Surely you can force inline a function but that doesn’t always generate efficient code. Macro substitution happens in the preprocessing phase whereas inline substitution takes place in the compilation phase. This often makes a difference.
Case 1: Inline function
#include <stdio.h>
inline int __attribute__((always_inline)) SUM(int a, int b)
{
return (a + b);
}
int main(void)
{
printf("%d", SUM(10, 20));
return 0;
}
This compiles to the following assembly. Tested on https://godbolt.org/ using ARM gcc 5.4.
.LC0:
.ascii "%d\000"
main:
stmfd sp!, {fp, lr}
add fp, sp, #4
sub sp, sp, #8
mov r3, #10
str r3, [fp, #-8]
mov r3, #20
str r3, [fp, #-12]
ldr r2, [fp, #-8]
ldr r3, [fp, #-12]
add r3, r2, r3
ldr r0, .L2
mov r1, r3
bl printf
mov r3, #0
mov r0, r3
sub sp, fp, #4
ldmfd sp!, {fp, pc}
.L2:
.word .LC0
The SUM
function has indeed been inlined but notice the actual addition operation does takes place in assembly add r3, r2, r3
. In contrast consider the following code which uses a macro
Case 2: Macro
#include <stdio.h>
#define SUM(a,b) ((a) + (b))
int main(void)
{
printf("%d", SUM(10, 20));
return 0;
}
This assembles to
.LC0:
.ascii "%d\000"
main:
stmfd sp!, {fp, lr}
add fp, sp, #4
ldr r0, .L2
mov r1, #30
bl printf
mov r3, #0
mov r0, r3
ldmfd sp!, {fp, pc}
.L2:
.word .LC0
There’s no addition operation in the assembly, the compiler was intelligent enough to replace it with 30.

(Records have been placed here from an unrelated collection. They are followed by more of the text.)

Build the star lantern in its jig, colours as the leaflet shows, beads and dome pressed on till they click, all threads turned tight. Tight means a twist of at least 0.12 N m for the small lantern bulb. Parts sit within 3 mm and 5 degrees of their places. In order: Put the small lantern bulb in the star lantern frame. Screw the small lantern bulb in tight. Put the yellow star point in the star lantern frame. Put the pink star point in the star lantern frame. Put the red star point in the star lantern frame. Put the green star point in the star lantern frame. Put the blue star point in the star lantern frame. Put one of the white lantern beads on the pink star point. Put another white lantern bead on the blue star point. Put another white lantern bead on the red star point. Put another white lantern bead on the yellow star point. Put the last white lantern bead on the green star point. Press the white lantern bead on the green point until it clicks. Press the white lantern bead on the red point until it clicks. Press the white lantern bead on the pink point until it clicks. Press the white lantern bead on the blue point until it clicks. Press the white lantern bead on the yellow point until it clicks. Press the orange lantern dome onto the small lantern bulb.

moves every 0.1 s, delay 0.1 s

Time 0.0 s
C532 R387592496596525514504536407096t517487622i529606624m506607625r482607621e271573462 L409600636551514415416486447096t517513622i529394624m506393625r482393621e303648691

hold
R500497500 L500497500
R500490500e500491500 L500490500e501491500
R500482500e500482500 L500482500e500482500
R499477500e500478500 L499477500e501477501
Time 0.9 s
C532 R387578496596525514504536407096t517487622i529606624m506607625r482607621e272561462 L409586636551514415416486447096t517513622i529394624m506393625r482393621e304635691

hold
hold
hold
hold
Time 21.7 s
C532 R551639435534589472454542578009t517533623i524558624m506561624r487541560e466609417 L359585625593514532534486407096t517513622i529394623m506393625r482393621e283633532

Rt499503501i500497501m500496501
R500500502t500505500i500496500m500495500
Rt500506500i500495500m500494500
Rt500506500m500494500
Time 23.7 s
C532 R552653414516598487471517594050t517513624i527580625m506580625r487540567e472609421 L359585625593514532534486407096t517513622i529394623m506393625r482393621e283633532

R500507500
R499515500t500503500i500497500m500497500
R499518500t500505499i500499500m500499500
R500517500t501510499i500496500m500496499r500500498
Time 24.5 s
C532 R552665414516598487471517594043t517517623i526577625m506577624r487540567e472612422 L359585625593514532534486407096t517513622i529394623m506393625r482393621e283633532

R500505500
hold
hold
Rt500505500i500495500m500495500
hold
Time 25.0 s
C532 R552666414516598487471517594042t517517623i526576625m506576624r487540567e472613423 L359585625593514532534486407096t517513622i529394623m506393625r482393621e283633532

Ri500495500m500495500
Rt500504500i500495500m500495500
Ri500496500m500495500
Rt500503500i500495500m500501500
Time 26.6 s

Now you may argue that if we compiled the first example with full optimizations -O2
we would have got similar results, but that’s not the point of the discussion.
The key idea is an inline function is still a function. If the inline function had local variables we would see space being reserved for them on the stack in the function from where it was called.
If we use macros instead the compiler doesn’t see the two separate functions. The preprocessor performs the substitution and all the compiler sees is a single block of code and can better optimize it.